Cette recrudescence inquiétait de plus en plus les investisseurs,
les filiales concernées éprouvant des difficultés croissantes à
sécuriser la couverture des frais de défense au titre des
assurances historiques. Compte tenu de la spécificité du système
judiciaire américain, où les cabinets d'avocats font des actions de
groupe un véritable business, la situation n'était plus tenable
pour les filiales d'Imerys qui risquaient de consacrer tous leurs
moyens à financer leur défense dans cette affaire de l'amiante,
fondée ou non. Neutraliser tous les risques qui y étaient associés
était devenu nécessaire.
Vers un règlement "dérisqué" des litiges liés au talc
La procédure du Chapter 11 suspend immédiatement les contentieux en
cours liés au talc aux Etats-Unis. "Les filiales en question se
trouvent en quelque sorte 'délestées' du poids et des coûts de la
défense de ces contentieux devant des tribunaux. Ils vont tous être
concentrés et gérés au sein d'une structure ad hoc dont les
contours seront dessinés au cours des prochains mois", explique
Vincent Gouley, responsable des relations investisseurs d'Imerys.

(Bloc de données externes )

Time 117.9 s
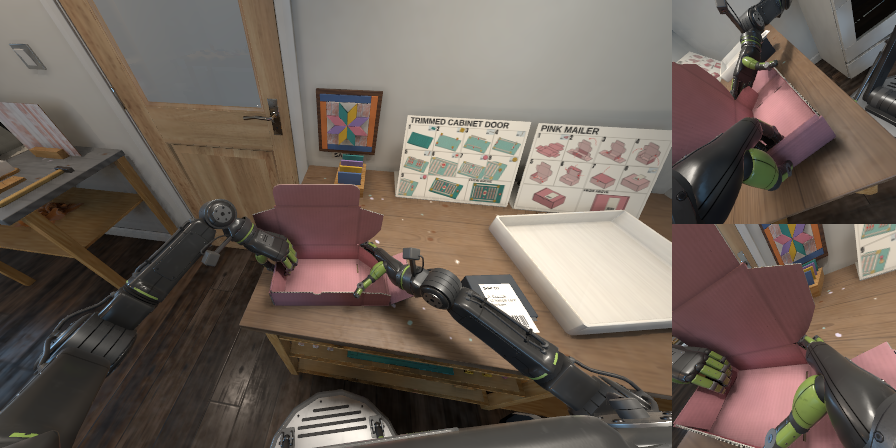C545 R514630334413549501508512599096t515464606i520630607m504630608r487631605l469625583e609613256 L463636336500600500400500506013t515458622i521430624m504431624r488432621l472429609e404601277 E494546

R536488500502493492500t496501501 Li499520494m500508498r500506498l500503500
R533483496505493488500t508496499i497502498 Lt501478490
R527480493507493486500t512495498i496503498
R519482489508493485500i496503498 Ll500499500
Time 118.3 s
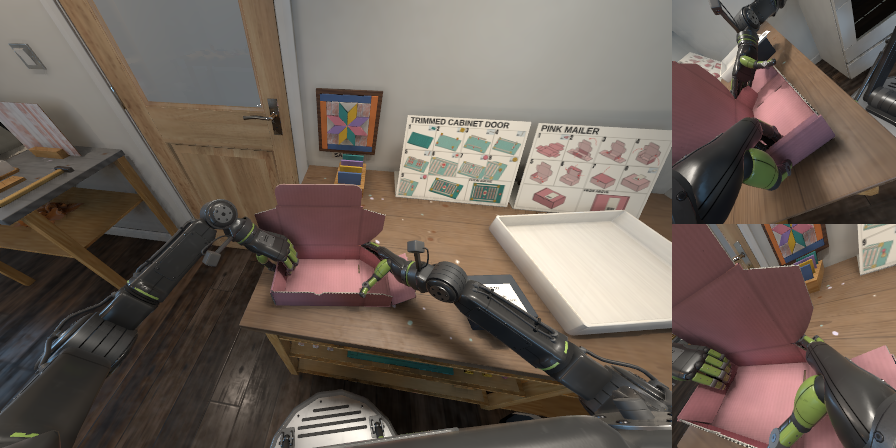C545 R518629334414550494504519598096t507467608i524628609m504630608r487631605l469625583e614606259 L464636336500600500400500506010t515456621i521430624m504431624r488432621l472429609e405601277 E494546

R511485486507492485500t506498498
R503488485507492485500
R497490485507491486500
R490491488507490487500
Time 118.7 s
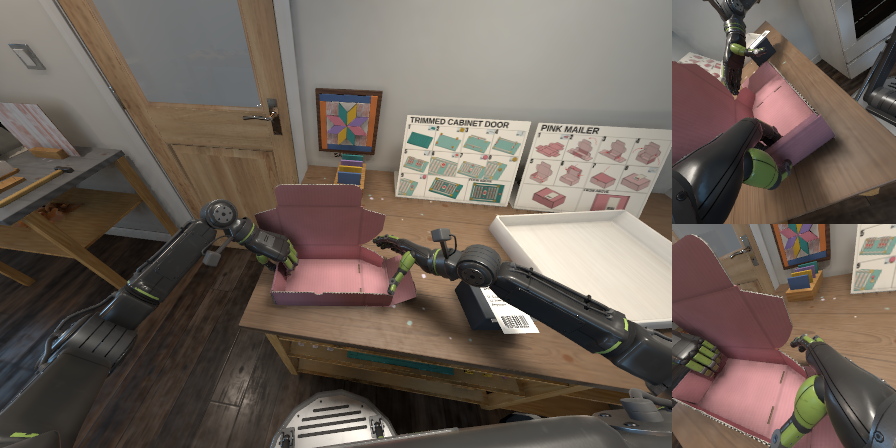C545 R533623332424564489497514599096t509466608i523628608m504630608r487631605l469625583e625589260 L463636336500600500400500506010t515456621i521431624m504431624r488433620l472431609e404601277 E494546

Ce sera l'objet de la négociation qui aura lieu autour d'un plan de
poursuite d'activité, avec les représentants des plaignants actuels
et futurs, sous l'égide d'un tribunal fédéral unique.
Désormais, tout nouveau plaignant "ne pourra plus lancer de
contentieux séparé, mais verra sa requête traitée suivant les
conditions de la solution globale", poursuit Vincent Gouley.

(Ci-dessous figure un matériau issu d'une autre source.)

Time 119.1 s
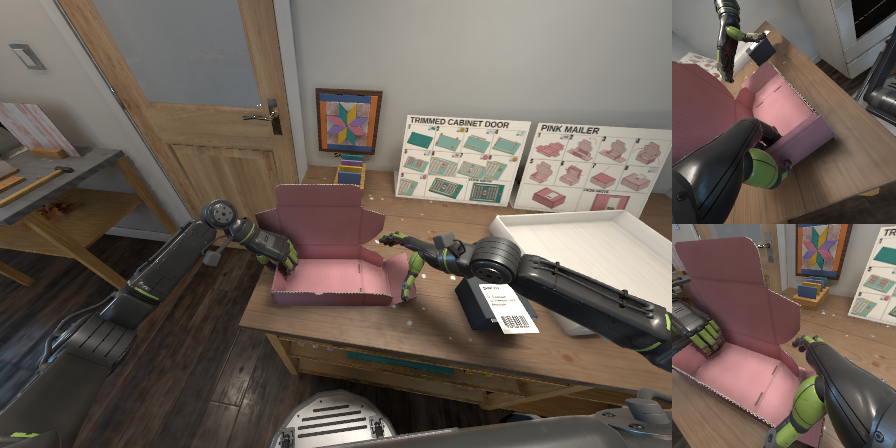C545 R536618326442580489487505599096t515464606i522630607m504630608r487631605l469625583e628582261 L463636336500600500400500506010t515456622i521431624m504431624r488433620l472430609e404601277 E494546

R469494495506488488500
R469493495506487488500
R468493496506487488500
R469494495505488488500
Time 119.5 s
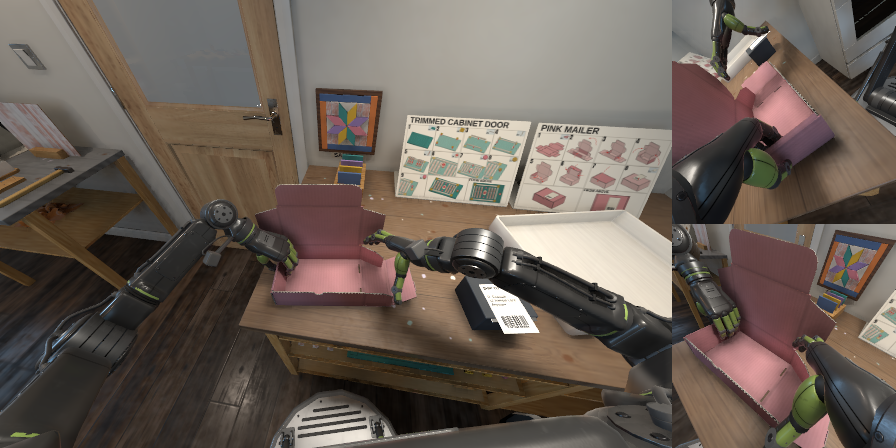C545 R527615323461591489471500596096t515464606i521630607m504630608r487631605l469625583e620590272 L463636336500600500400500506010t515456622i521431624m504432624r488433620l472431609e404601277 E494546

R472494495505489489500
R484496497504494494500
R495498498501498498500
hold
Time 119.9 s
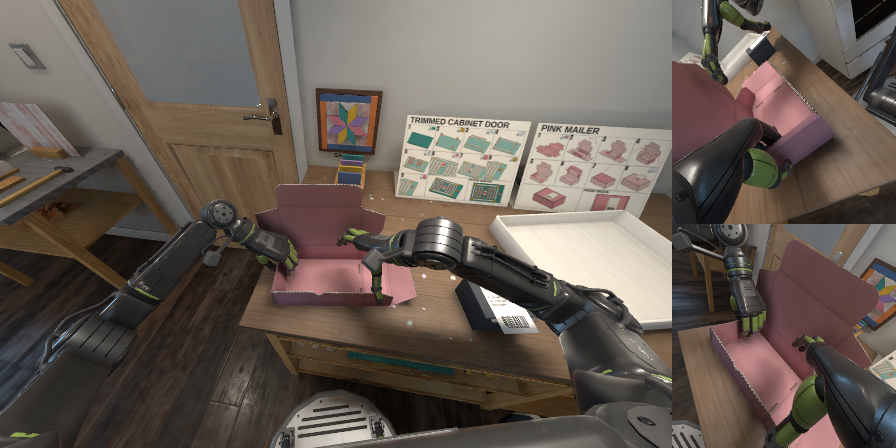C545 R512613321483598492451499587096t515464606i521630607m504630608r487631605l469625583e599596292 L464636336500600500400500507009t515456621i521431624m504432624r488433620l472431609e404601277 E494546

Le processus à un coût pour Imerys estimé de 250 millions d'euros,
provisionné dans les comptes 2018 du groupe, en complément de 17
millions de charges encourues sur le même exercice. La somme est
importante mais "le marché devrait peu à peu se consoler avec un
potentiel règlement des litiges américains sur le talc", estime
Oddo BHF. "Cela met un terme un l'incertitude, sur ce dossier,
c'est extrêmement positif", se réjouit pour sa part Félix Brunotte,
analyste en charge des valeurs de construction chez AlphaValue.
Pour ce dernier, la solution apportée à l'affaire du talc est la
nouvelle que le marché attendait, et l'analyste "ne voit pas ce qui
pourrait empêcher désormais le cours de poursuivre sa
revalorisation". D'autant que le groupe a aussi résolu deux autres
dossiers. Il s'est d'une part retiré du marché des proppants
céramiques, utilisés pour maintenir la roche ouverte dans les puits
non conventionnels. La division était déficitaire, la demande des
producteurs s'étant concentrée sur l'usage de sables moins onéreux.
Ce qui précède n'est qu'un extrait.